С упреком покачав головой, она вернулась к свитку и начала — умело и бегло — переводить, произнося слова тем самым густым, сочным голосом, который я так хорошо помнил. Но это была не поэзия. Пока она продолжала, без усилий переводя с листа, вошла ее старая экономка с подносом, на котором стояли кофейный сервиз и ваза с печеньем. Я воспользовался этой возможностью, чтобы достать писчую бумагу и ручку, которые привез с собой, и попросил профессора надиктовать мне текст.
Через час мы закончили. Я не знал, что и думать.
— Ну? — многозначительно произнесла она. — Что скажете теперь?
Не зная, что она имеет в виду, я мгновение спустя решился осторожно высказаться:
— Определенно любопытно. Разумеется, крайне прискорбно, что середина отсутствует, но, как я вам говорил, герр Райманн нечаянно ее уничтожил…

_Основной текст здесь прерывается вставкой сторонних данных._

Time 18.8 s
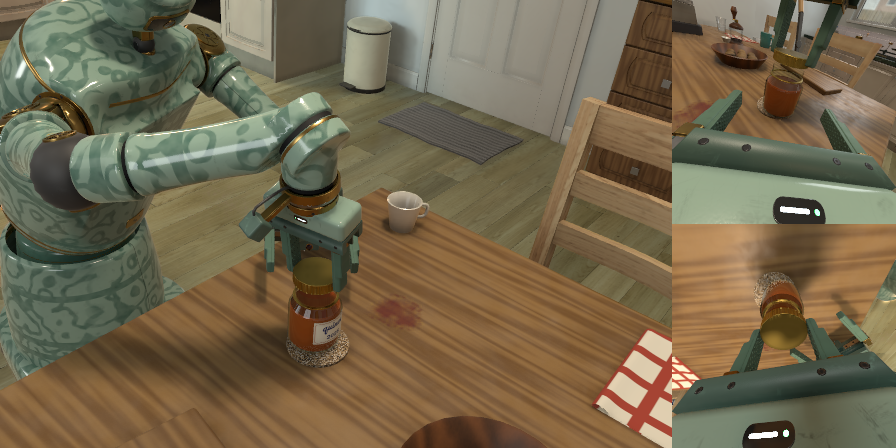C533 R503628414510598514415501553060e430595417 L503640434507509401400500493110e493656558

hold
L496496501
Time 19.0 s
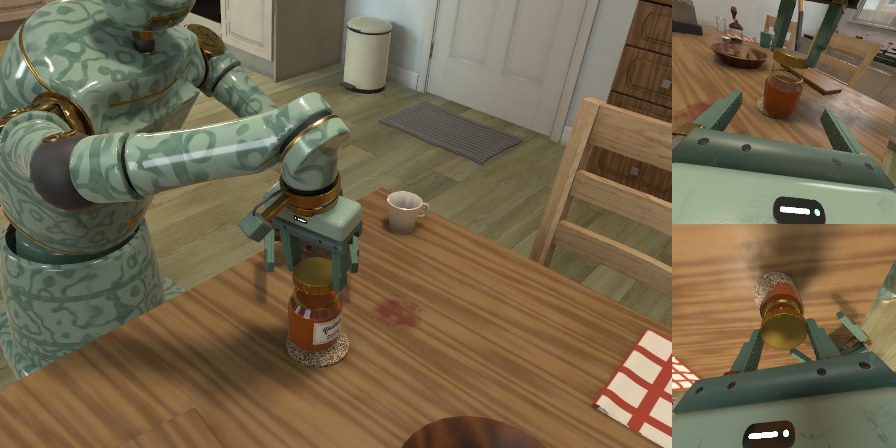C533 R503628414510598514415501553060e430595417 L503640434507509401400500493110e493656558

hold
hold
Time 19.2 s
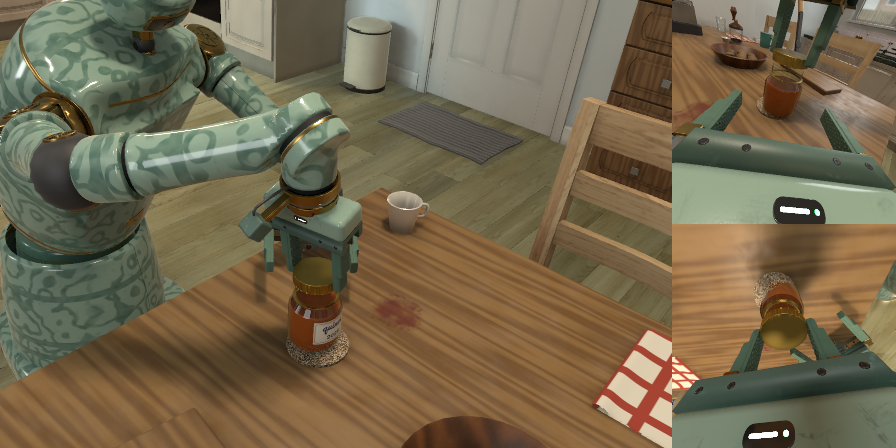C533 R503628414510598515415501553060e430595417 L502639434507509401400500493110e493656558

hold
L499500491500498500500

С чем-то сродни грустной насмешке во взгляде голубых глаз она спросила:
— Вы не слишком сильны в литературе, верно?
Пришлось признаться, что я немало забыл.
— Но ведь я многое помню. Лукреций: «De rerum natura, Aenis, Ars».
[124]
— Я говорю не о римской литературе, — прервала она и, снова помедлив, вынесла свой приговор: — Очевидная подделка. Написана на великолепной латыни, но тем не менее — подделка.
Я был раздавлен. Я не сомневался в ее правоте и тем не менее не мог выбросить свитки из головы и по дороге домой раз за разом перебирал длинный перечень оставшихся без ответов вопросов.